Thursday, July 23, 2020
Yesterday’s drive from our take-out at Cache Bar to 93, through Salmon to Challis follows the Salmon River, and it is gorgeous. It makes you want to float the whole river. 93 from Challis You would turn on 75 to continue following it, as I drove it north from Stanley before the Middle Fork trip. 93 turns southeast, and is still a beautiful road. I had asked Steve if 93 was a good road to Jackson. He said yes, saying it would take about 4.5 hrs to get to Jackson.
I passed Chilly, Idaho at 6,300’, crossed Lost River that sinks underground, went through Mackay and took a picture of Leslie Butte. I stayed the night at Craters of the Moon KOA.
I got off at a reasonable hour. The trip should take 2:45 hrs, unless you stop to take pictures. Just as Carla told me, I turned onto Rt. 26, then 20 to Idaho Falls where I crossed the Snake River. As I approached the mountains, I stopped at a rest area with an overlook of the river. There’s another river I would like to float. I am not on The Fly Highway, but I am close. Rt. 20, known as The Fly Highway, crosses some of the most famous trout rivers in the country.
The road passes through Swan Valley, one of the prettiest valleys I have ever seen. Bordered by small mountains with big ones in the distance and the Snake River to the west, there are miles of lush, green crop fields.
Climbing up through the mountains, I came to Jackson about noon. I haven’t been here for ten years. I was surprised to see crowds of people. As Steve would say, a Disney World. I picked my way through the busy streets to the east side of town and stopped for lunch beside the Elk Refuge. What a beautiful spot for lunch, with geese and ducks swimming a few feet from the trailer.

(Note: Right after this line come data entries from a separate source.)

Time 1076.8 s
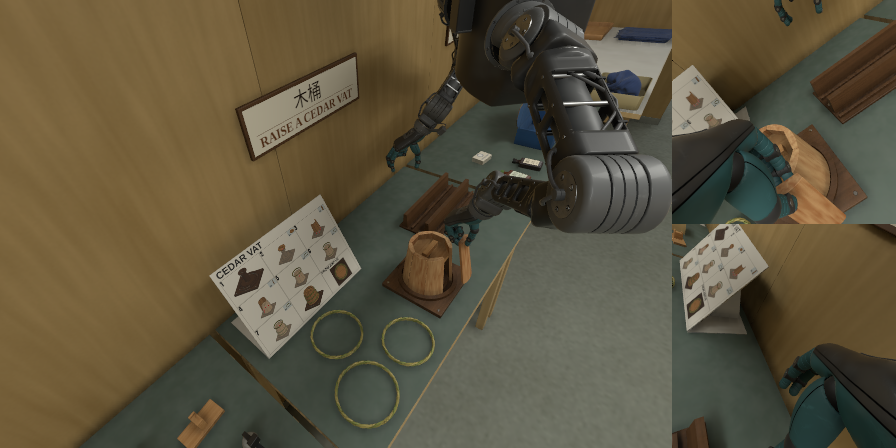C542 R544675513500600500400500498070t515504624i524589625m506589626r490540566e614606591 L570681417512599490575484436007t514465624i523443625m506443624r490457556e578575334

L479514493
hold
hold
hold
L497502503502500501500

The road turns north through Grand Teton National Park. With very cool clouds sweeping the tops of the mountains with blue skies above, it was unique for taking pictures in the middle of the day. I stopped at every overlook. It’s amazing to think the Snake River covered this whole plain as the glaciers receded, then making steps in the plain as it eroded the soil. I wondered where the source was and later found this on Wikipedia.
Parting of the Waters is an unusual hydrologic site at Two Ocean Pass on the Great Divide, within the Teton Wilderness area of Wyoming‘s Bridger-Teton National Forest. Two Ocean Pass separates the headwaters of Pacific Creek, which flows west to the Pacific Ocean, and Atlantic Creek, which flows east to the Atlantic Ocean. At Parting of the Waters, at 44°02.571′N 110°10.524′W
, North Two Ocean Creek flows down from its drainage on the side of Two Ocean Plateau and divides its waters more-or-less equally between its two distributaries, Pacific Creek and Atlantic Creek. From this split, Two Ocean Creek waters flow either 3,488 miles (5,613 km) to the Atlantic via Atlantic Creek and the Yellowstone, Missouri and Mississippi Rivers, or 1,353 miles (2,177 km) to the Pacific via Pacific Creek and the Snake and Columbia Rivers. In the marshy area of Two Ocean Pass adjacent to Parting of the Waters, water actually covers the Continental Divide such that a fish could swim from the Pacific Ocean to the Atlantic Ocean drainages. In fact, it is thought that this was the pass that provided the route for Yellowstone cutthroat trout to migrate from the Snake River (Pacific) to Yellowstone River (Atlantic) drainages.[
I want to go see that!
It was difficult to pass the south entrance to Yellowstone, and difficult to leave the Tetons. I could easily spend four months here……every year, especially if I had a drift boat like Carla’s. It’s a gorgeous road all the way to Dubois as the mountains change their appearance and the landscape turns more arid.
Calling ahead to Casper campgrounds, everything was full except the KOA, and it was almost full. Covid 19 may have slowed travel, but people sure are camping! I was lucky to get a spot, and all I wanted to do was sleep. This is a large, gravel campground. A nice young man named Greg showed me to my spot.